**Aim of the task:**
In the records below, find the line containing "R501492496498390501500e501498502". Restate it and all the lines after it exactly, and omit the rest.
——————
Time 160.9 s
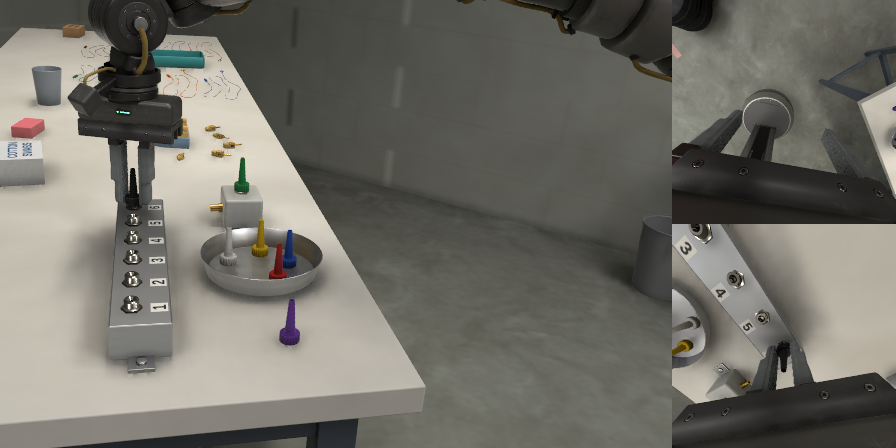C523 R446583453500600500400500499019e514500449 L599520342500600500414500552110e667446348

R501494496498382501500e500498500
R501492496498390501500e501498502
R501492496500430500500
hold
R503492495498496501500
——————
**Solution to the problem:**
R501492496498390501500e501498502
R501492496500430500500
hold
R503492495498496501500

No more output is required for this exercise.